Corriere del Veneto (Padova e Rovigo)
Ospedali, cosa cambierà dopo la pandemia
«L’emergenza coronavirus Covid-19 ha cambiato il mondo e anche il modo di progettare gli ospedali. La sanità non sarà più quella di prima, stiamo ragionando sulle prime modifiche». Il governatore Luca Zaia annuncia la riorganizzazione delle rete ospedaliera veneta, comprensiva di Covid Hospital (Belluno, Vittorio Veneto, Dolo, Jesolo, Trecenta, Schiavonia, Santorso, Villafranca e Borgo Roma a Verona) e poli generalisti. La Regione sta predisponendo un piano per il graduale ritorno all’attività programmata di entrambe le fattispecie, che nello stesso tempo introdurrà importanti novità. Si parte dagli hub di Padova, Verona, Treviso, Vicenza e Mestre e dai Covid di Santorso, Dolo e Schiavonia: le aree liberate per attrezzare più posti di Terapia intensiva (in tutto il Veneto saliti da 494 a 829), semi-intensiva (da 85 a 383) e Malattie infettive (da 165 a 1.777) saranno mantenute e isolate dal resto dell’attività finché non si spegnerà del tutto l’emergenza (gli scienziati parlano di un anno).
Una volta superata la pandemia, resteranno le Terapie intensive e semi-intensive «supplementari» (saranno smantellati solo i letti ora sistemati nelle sale operatorie e nelle Stroke Unit per la cura dell’ictus) anche negli altri ospedali del Veneto, ma lì la gestione passerà dalle Usl al Centro regionale per l’emergenza-urgenza di Azienda Zero. Le camere con le postazioni in esubero verranno chiuse e riservate ad altre eventuali situazioni di crisi. Tornando ai cinque hub e a Santorso, Dolo e Schiavonia, conserveranno pure i pre-triage del Pronto Soccorso, che però dalle attuali tende passeranno in strutture fisse e accoglieranno pazienti che potrebbero essere infetti e ai quali verrà subito fatto il tampone. I laboratori ospedalieri dovranno attrezzarsi in tal senso.

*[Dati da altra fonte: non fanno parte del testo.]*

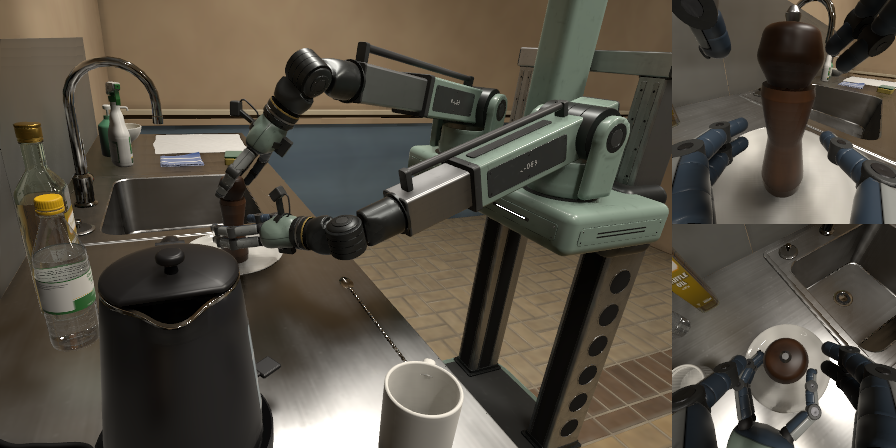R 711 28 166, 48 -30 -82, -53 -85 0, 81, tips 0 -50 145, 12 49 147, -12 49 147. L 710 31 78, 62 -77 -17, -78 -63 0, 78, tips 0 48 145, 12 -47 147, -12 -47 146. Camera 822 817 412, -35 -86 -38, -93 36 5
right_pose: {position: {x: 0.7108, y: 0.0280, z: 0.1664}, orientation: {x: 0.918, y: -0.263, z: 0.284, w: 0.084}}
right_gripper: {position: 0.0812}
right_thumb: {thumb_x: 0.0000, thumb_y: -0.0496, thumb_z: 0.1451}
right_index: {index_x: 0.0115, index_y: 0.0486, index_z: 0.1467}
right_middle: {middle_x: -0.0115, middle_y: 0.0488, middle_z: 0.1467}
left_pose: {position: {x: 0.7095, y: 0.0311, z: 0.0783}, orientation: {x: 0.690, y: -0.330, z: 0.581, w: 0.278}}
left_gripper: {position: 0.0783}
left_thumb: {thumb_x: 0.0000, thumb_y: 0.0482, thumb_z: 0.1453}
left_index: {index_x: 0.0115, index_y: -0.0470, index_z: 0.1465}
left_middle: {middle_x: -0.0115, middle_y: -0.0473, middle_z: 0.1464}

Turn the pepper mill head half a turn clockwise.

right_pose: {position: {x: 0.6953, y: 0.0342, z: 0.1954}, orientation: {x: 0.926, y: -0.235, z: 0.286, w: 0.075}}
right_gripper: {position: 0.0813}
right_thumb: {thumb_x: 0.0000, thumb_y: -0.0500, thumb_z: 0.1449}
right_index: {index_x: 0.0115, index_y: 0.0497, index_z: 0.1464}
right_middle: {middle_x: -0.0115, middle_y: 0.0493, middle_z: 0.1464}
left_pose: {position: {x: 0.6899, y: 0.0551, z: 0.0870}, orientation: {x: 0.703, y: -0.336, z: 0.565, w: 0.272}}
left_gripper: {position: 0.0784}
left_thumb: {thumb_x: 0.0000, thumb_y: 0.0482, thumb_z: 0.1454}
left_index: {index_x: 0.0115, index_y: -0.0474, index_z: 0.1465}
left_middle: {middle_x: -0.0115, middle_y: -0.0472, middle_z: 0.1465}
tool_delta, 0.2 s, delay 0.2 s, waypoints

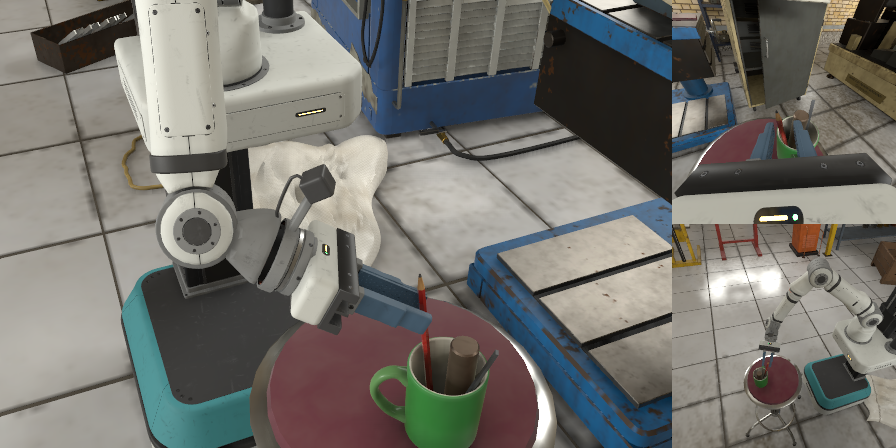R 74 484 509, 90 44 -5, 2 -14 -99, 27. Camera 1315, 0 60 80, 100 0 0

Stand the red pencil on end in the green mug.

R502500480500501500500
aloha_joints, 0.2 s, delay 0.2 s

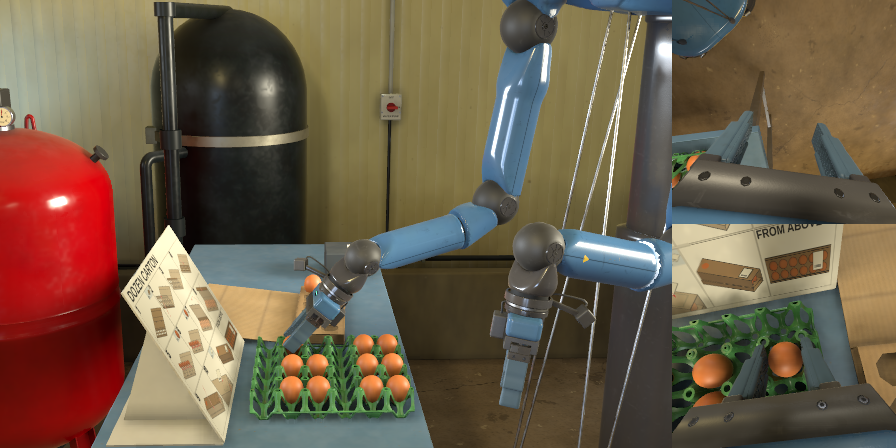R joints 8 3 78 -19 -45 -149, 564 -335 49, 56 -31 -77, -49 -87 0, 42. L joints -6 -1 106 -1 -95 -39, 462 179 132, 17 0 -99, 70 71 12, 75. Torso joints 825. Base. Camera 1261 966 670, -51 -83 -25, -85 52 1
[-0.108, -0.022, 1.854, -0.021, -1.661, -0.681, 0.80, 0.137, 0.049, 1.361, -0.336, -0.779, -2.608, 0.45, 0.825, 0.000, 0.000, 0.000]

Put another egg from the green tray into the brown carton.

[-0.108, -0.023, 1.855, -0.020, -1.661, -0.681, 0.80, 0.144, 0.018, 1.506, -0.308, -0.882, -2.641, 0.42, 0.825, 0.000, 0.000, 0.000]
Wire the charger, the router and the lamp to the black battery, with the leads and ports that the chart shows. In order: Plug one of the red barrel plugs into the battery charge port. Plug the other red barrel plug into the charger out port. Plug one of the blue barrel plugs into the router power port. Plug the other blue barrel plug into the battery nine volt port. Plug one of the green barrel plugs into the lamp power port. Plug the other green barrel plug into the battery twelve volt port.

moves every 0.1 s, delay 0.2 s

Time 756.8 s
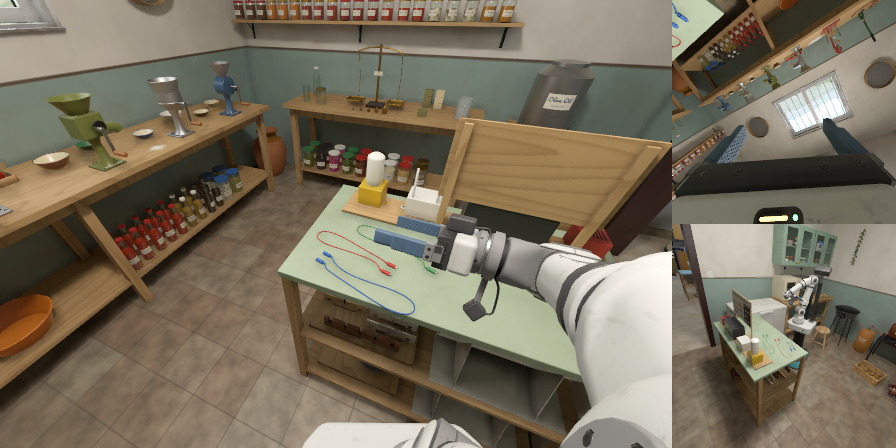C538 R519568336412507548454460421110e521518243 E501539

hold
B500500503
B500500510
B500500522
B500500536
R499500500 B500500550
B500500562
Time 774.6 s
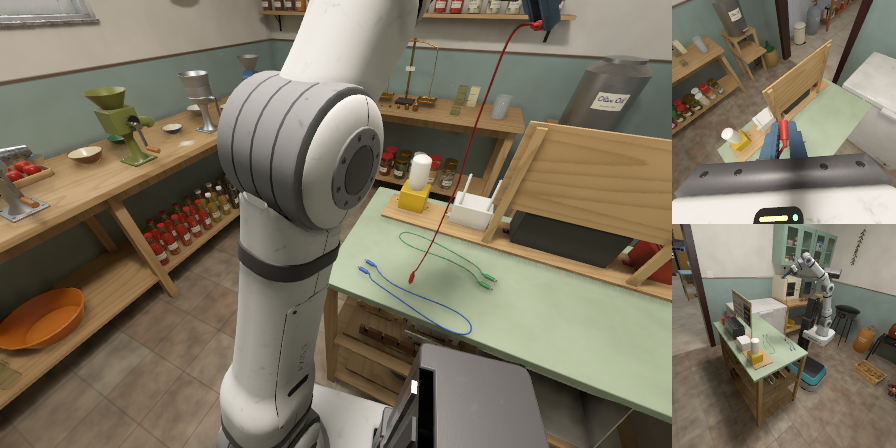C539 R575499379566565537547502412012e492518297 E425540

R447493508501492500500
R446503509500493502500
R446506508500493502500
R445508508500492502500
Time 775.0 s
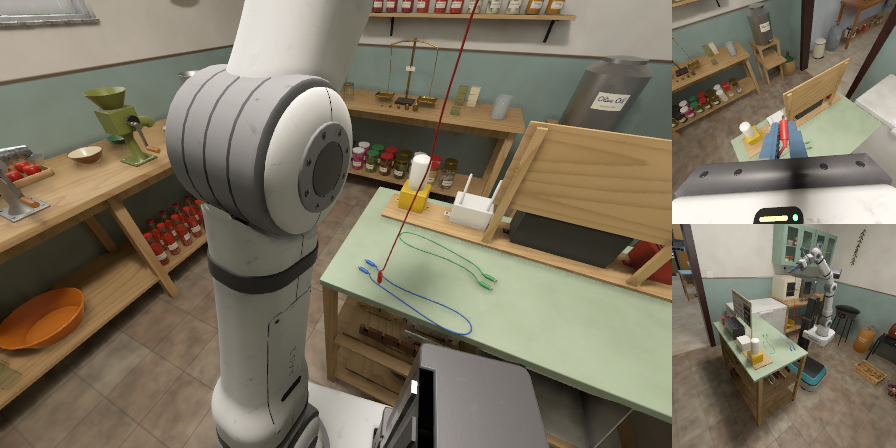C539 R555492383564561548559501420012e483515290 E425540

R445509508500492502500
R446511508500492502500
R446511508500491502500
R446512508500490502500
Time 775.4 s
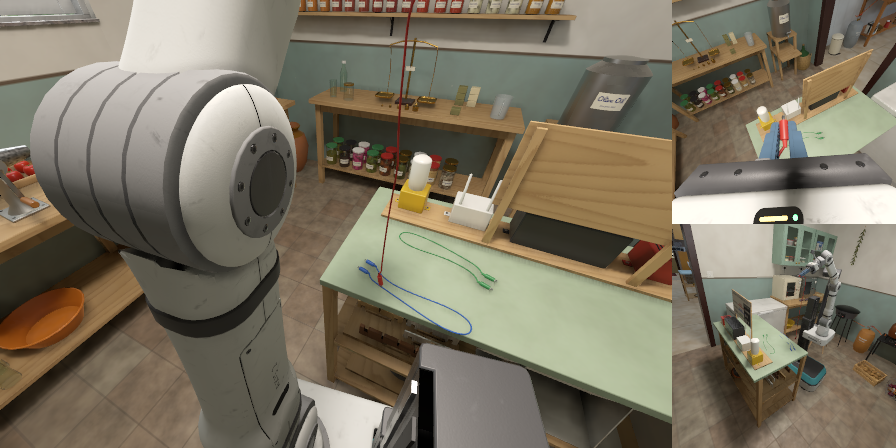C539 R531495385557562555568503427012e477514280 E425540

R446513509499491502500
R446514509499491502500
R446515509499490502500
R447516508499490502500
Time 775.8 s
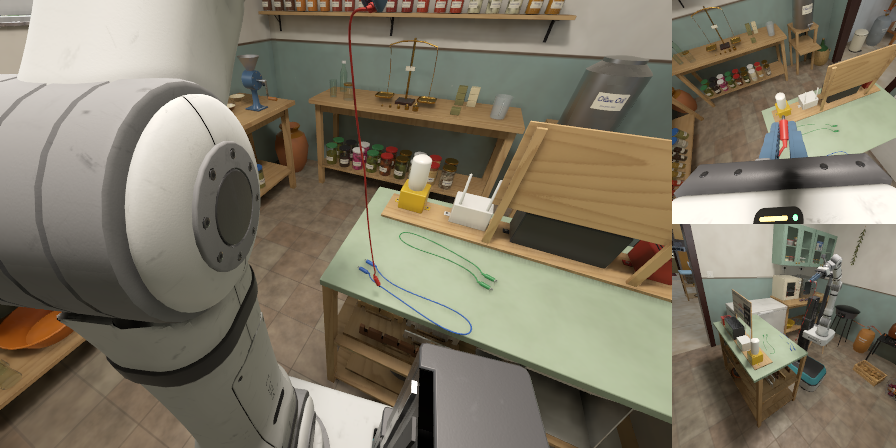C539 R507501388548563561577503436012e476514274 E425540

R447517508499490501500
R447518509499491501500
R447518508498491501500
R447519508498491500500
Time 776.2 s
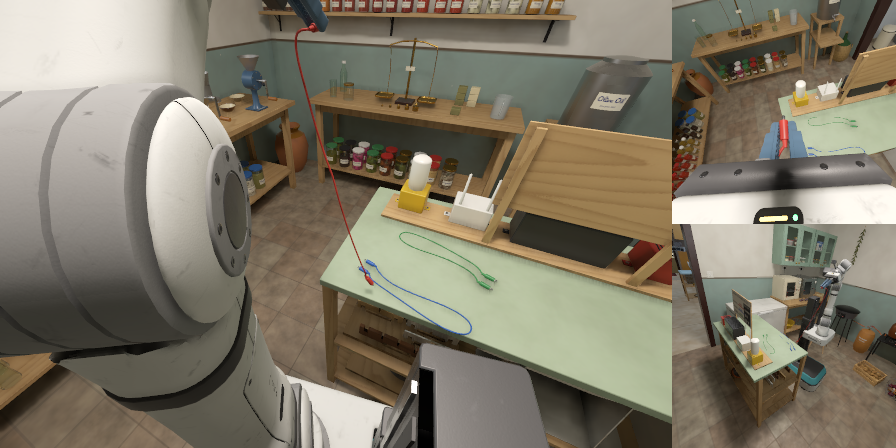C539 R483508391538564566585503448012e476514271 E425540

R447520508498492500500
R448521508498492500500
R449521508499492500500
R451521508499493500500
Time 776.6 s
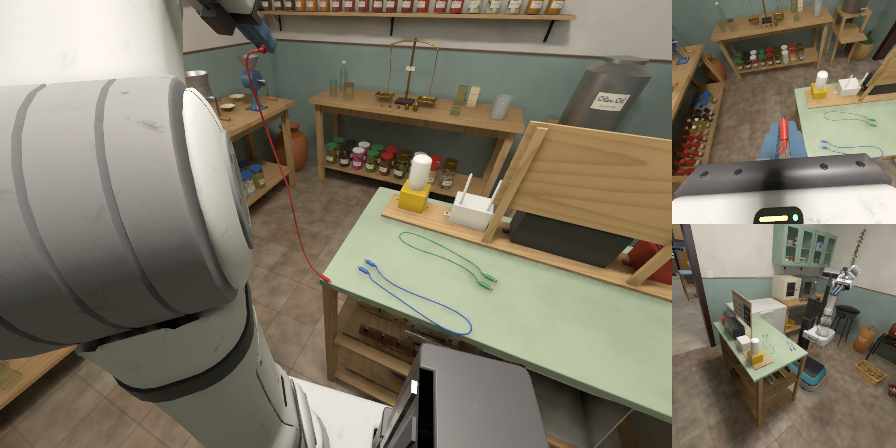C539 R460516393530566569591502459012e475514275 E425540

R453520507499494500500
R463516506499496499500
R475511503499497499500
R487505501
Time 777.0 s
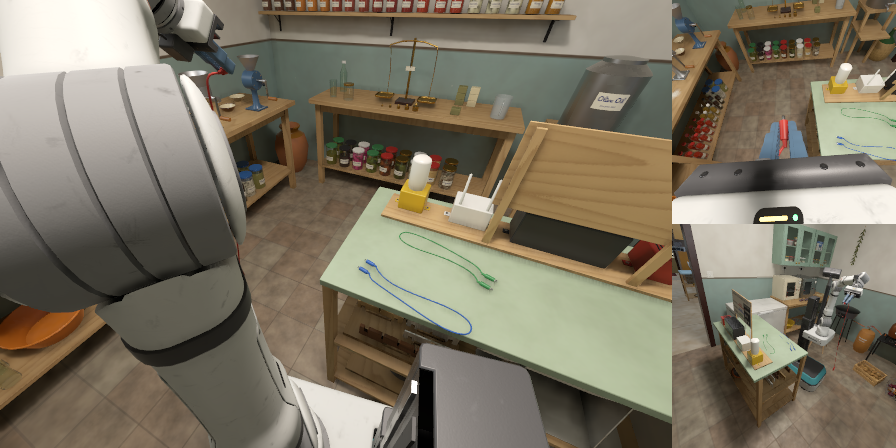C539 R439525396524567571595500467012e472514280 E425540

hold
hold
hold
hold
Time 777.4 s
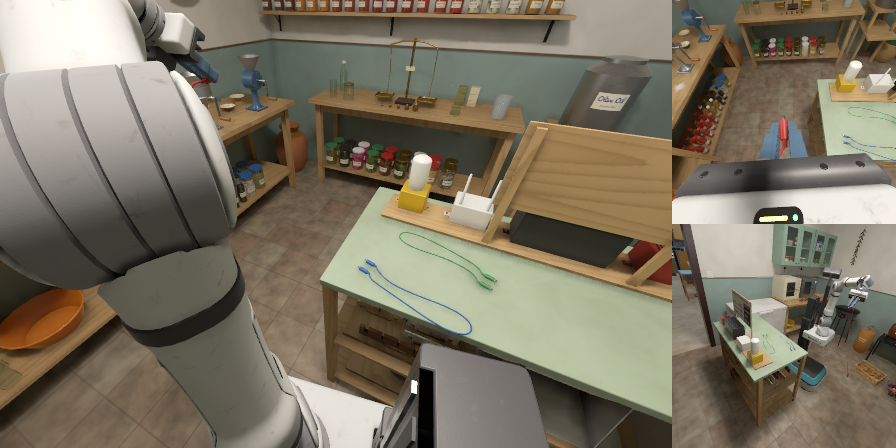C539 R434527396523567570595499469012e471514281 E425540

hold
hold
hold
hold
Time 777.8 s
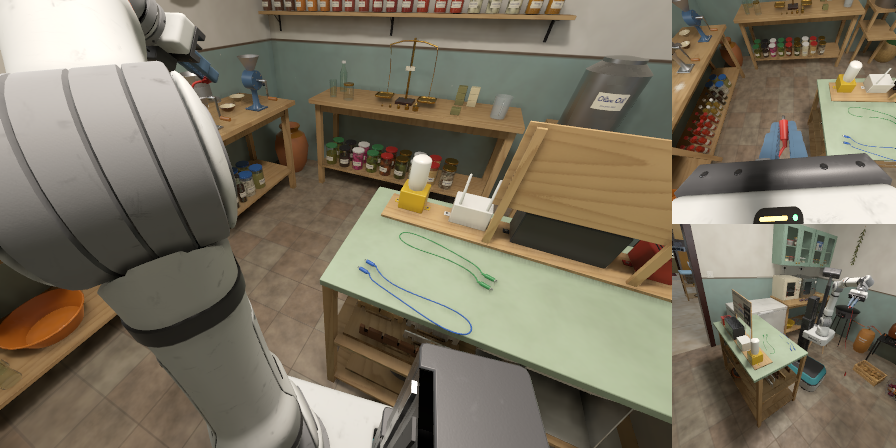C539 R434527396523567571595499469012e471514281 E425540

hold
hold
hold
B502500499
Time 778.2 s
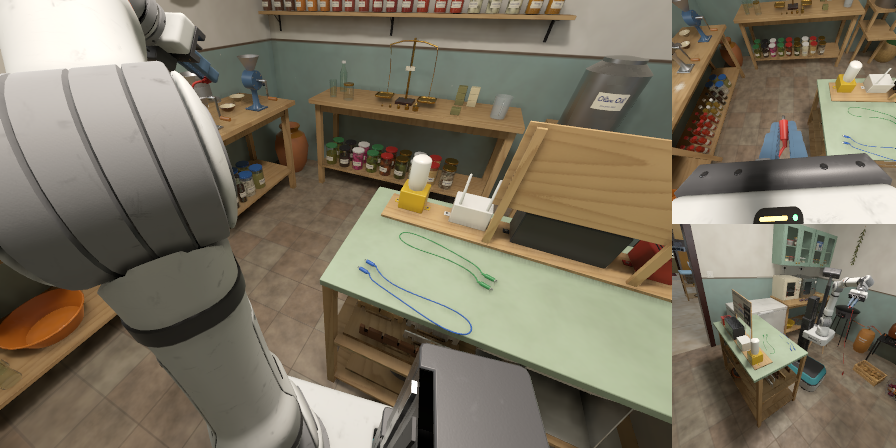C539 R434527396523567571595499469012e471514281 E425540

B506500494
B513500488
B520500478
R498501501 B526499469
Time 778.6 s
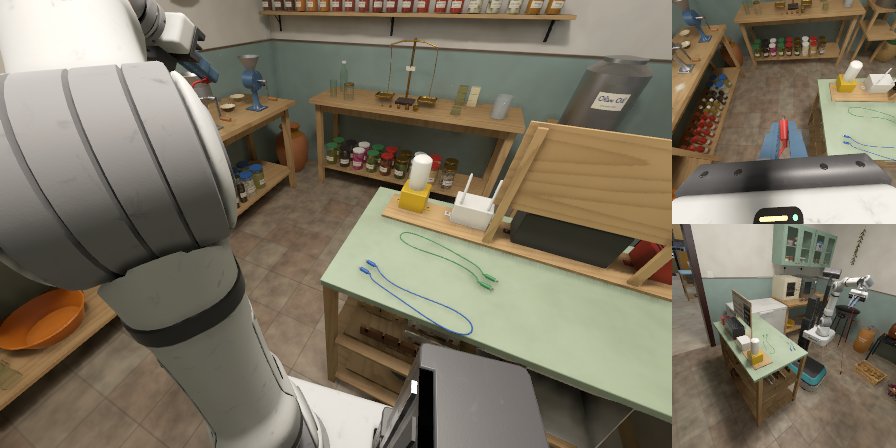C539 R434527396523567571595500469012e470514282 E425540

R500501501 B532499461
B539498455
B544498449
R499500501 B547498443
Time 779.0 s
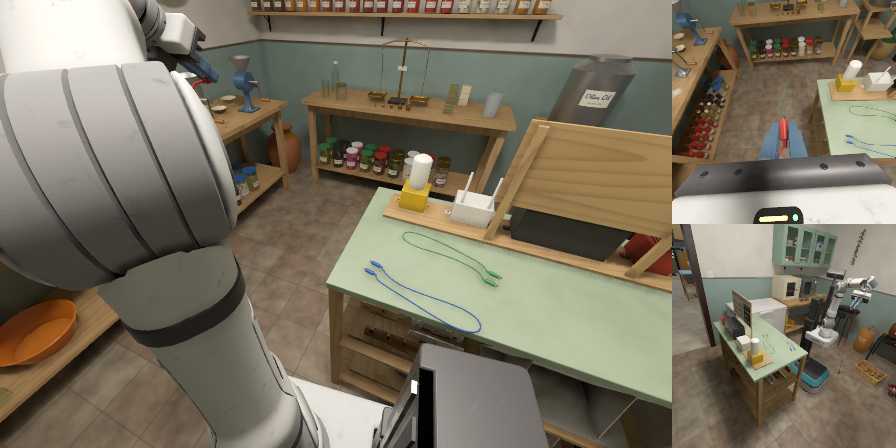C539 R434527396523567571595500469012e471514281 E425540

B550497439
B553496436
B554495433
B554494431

Se positivi, i malati saranno trasferiti nelle Covid-aree attraverso percorsi dedicati e separati dal resto degli utenti.
Dopo Pasqua riprenderà gradualmente dappertutto l’attività chirurgica e di specialistica ambulatoriale programmata, sospesa fino al 15 aprile, ma evitando assembramenti, quindi con numeri molto inferiori alla prassi consueta. In particolare si comincerà garantendo, oltre alle prestazioni con codice «U» (urgenti, da erogare nelle 24 ore) e «B» (brevi, da effettuare entro 10 giorni) tuttora assicurate, quelle con priorità «D» (differite), che possono aspettare fino a 30 giorni. Rimarranno sospesi gli accertamenti con codice «P» (programmabili), da esaudire entro 60/90 giorni. Nelle sale d’attesa i pazienti saranno distanziati di un metro l’uno dall’altro, gli ingressi negli ospedali saranno contingentati e all’entrata compariranno distributori di mascherine e guanti, che tutti gli utenti dovranno indossare, pena una multa. Infine, Azienda Zero terrà una dotazione di dispositivi di protezione pari a sei mesi di utilizzo (già comprati 24,5 milioni di mascherine, che Zaia chiede al governo di liberalizzare, così da poter essere vendute anche al supermercato senza rischio di sequestro). «Non parliamo di riapertura totale dell’attività programmata, perché abbiamo ancora 1558 malati Covid in
” Luca Zaia L’epidemia ha cambiato la sanità, non sarà più quella di prima. Prime modifiche dopo Pasqua
reparto e 289 in Terapia intensiva, ma di un lento ritorno alla normalità — spiega Zaia —. Vedremo i dati epidemiologici e avvieremo il piano. Un po’ alla volta i Covid Hospital torneranno gli ospedali di sempre, partendo dai Punti nascita, dove ci sono, e proseguendo da tutto quello che riusciremo a riaprire. Calma però: sento in giro una certa euforia per il rallentamento della curva del contagio. Le temperature miti ci stanno aiutando ma non piove da quattro mesi e se succede, e il termometro si abbassa, potrebbe agevolare una ripresa del virus. Ricordiamoci che dall’inizio dell’emergenza abbiamo ricoverato 3141 persone».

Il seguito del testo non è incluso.